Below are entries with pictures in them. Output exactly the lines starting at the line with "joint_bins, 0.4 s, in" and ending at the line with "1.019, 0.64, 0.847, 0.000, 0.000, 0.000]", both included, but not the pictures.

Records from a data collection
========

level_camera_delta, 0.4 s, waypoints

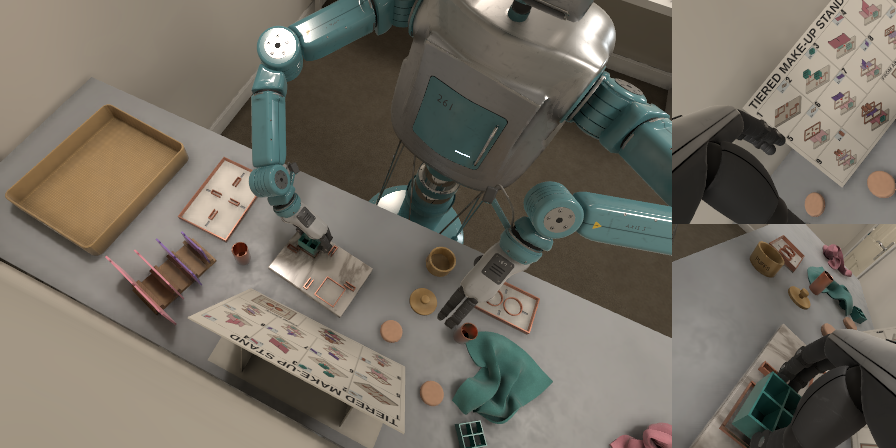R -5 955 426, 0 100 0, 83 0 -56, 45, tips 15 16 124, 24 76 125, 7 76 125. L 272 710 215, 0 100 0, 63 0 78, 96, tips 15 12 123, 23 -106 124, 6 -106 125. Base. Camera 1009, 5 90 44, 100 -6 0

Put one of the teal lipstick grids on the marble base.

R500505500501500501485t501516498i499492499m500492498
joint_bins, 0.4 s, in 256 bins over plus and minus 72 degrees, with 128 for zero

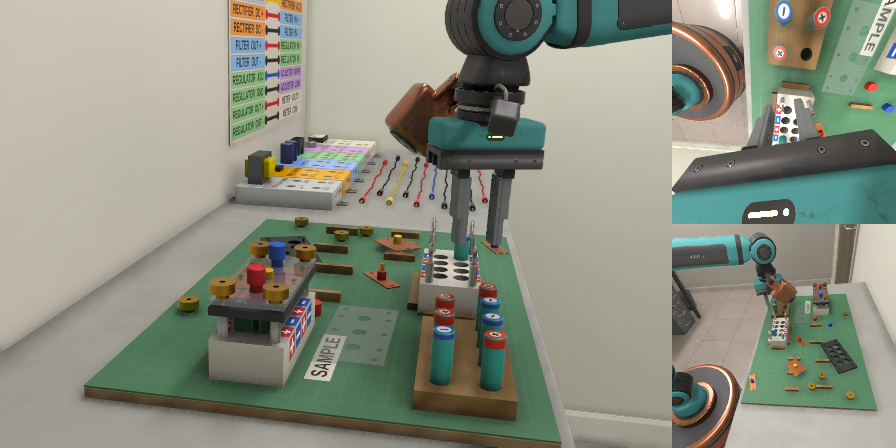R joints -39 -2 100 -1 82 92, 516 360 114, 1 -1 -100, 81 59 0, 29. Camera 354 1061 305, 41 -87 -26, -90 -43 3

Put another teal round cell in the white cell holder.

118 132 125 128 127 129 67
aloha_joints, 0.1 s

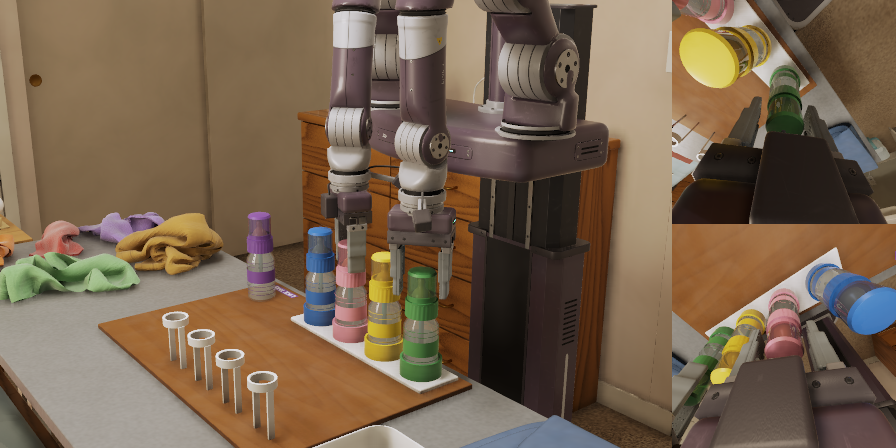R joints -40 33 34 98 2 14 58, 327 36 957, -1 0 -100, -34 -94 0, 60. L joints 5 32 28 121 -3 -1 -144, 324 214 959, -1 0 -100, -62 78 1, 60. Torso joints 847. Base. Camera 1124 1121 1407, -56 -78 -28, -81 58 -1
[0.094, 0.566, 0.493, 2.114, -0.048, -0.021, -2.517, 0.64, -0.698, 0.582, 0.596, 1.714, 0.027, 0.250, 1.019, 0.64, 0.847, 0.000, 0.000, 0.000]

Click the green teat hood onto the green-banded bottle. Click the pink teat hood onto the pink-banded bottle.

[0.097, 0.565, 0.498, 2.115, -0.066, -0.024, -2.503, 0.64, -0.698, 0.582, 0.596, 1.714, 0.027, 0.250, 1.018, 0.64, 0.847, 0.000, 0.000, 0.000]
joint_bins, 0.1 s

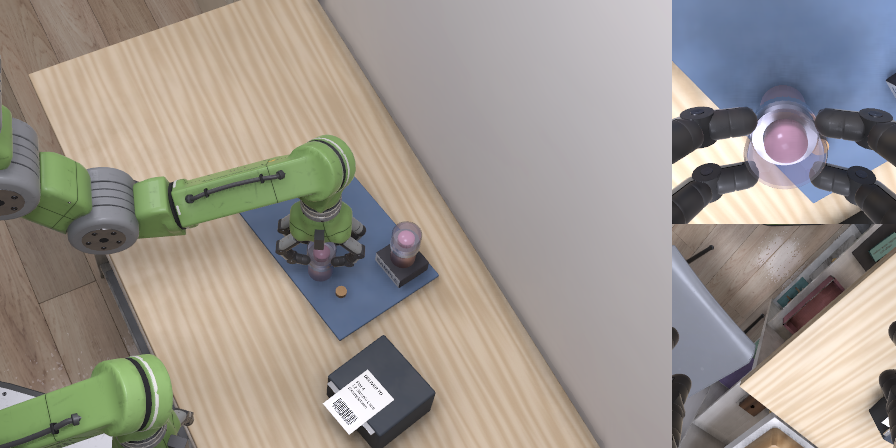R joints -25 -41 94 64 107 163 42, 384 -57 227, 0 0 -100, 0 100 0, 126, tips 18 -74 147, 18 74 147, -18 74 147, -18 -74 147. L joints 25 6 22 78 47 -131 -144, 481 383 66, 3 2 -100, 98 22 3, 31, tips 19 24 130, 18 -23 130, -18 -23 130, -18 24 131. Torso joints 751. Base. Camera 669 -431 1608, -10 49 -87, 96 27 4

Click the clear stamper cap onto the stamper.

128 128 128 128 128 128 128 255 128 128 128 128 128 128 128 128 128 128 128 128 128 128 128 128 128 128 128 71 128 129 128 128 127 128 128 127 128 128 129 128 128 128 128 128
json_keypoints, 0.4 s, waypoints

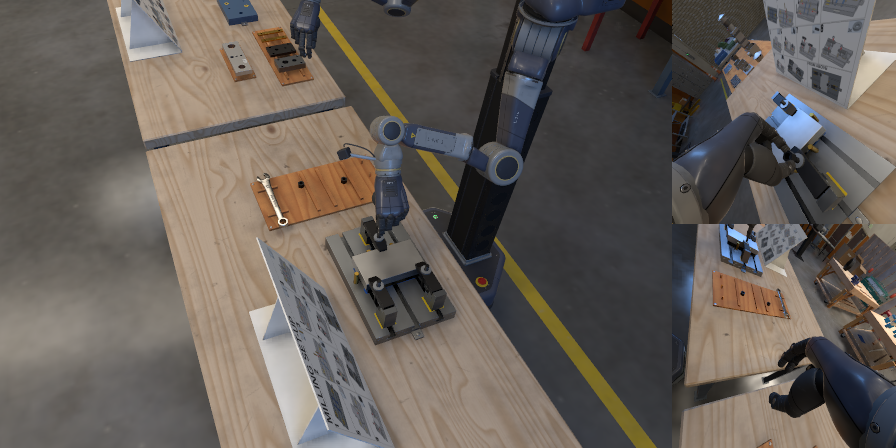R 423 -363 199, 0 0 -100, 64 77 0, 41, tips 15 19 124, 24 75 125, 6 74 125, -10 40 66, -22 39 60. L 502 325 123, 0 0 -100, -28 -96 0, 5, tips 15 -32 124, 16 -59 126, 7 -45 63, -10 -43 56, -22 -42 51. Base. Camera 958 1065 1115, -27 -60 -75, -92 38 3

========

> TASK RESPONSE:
joint_bins, 0.4 s, in 256 bins over plus and minus 72 degrees, with 128 for zero

R joints -39 -2 100 -1 82 92, 516 360 114, 1 -1 -100, 81 59 0, 29. Camera 354 1061 305, 41 -87 -26, -90 -43 3

Put another teal round cell in the white cell holder.

118 132 125 128 127 129 67
aloha_joints, 0.1 s

R joints -40 33 34 98 2 14 58, 327 36 957, -1 0 -100, -34 -94 0, 60. L joints 5 32 28 121 -3 -1 -144, 324 214 959, -1 0 -100, -62 78 1, 60. Torso joints 847. Base. Camera 1124 1121 1407, -56 -78 -28, -81 58 -1
[0.094, 0.566, 0.493, 2.114, -0.048, -0.021, -2.517, 0.64, -0.698, 0.582, 0.596, 1.714, 0.027, 0.250, 1.019, 0.64, 0.847, 0.000, 0.000, 0.000]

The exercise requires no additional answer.